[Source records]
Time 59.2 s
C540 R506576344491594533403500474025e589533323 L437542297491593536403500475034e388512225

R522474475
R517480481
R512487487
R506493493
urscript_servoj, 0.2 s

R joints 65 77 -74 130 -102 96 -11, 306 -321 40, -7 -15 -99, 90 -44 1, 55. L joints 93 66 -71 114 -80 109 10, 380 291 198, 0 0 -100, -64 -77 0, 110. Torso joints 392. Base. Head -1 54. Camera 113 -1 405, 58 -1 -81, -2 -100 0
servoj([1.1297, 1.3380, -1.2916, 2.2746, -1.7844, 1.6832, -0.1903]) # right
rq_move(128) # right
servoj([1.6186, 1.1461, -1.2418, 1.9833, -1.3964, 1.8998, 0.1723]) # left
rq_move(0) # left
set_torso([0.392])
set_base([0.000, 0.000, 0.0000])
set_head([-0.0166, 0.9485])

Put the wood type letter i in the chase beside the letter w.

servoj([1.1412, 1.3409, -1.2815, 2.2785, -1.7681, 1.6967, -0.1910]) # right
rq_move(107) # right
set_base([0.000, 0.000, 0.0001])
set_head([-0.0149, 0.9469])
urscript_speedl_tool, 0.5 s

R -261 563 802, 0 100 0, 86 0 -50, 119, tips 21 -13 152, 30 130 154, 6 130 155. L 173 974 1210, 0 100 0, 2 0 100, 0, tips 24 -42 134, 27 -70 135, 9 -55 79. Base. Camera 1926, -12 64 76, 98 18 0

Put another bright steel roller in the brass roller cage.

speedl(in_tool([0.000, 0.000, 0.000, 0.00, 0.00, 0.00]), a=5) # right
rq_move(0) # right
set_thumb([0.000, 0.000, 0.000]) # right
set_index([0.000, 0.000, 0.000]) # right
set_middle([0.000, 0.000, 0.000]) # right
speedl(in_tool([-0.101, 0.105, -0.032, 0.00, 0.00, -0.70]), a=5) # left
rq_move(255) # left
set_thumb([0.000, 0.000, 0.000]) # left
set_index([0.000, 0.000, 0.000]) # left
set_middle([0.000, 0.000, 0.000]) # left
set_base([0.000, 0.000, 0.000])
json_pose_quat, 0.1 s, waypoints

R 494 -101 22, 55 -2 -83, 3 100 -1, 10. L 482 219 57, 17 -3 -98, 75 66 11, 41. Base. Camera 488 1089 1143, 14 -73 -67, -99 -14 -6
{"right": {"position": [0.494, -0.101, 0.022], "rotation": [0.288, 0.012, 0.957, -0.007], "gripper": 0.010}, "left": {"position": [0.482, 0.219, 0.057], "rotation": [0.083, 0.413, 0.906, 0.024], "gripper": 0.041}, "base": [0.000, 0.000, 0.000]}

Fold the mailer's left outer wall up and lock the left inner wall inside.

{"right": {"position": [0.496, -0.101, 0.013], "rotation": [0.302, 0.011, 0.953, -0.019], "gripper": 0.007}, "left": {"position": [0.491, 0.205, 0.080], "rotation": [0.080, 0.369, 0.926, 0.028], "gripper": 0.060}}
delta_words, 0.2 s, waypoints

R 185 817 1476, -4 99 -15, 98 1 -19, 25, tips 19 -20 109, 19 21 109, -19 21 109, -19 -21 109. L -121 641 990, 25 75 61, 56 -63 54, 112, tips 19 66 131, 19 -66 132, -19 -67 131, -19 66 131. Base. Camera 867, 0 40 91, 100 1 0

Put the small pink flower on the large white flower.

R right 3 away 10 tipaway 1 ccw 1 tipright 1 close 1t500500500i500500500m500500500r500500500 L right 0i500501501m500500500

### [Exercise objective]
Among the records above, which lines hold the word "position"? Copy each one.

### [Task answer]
{"right": {"position": [0.494, -0.101, 0.022], "rotation": [0.288, 0.012, 0.957, -0.007], "gripper": 0.010}, "left": {"position": [0.482, 0.219, 0.057], "rotation": [0.083, 0.413, 0.906, 0.024], "gripper": 0.041}, "base": [0.000, 0.000, 0.000]}
{"right": {"position": [0.496, -0.101, 0.013], "rotation": [0.302, 0.011, 0.953, -0.019], "gripper": 0.007}, "left": {"position": [0.491, 0.205, 0.080], "rotation": [0.080, 0.369, 0.926, 0.028], "gripper": 0.060}}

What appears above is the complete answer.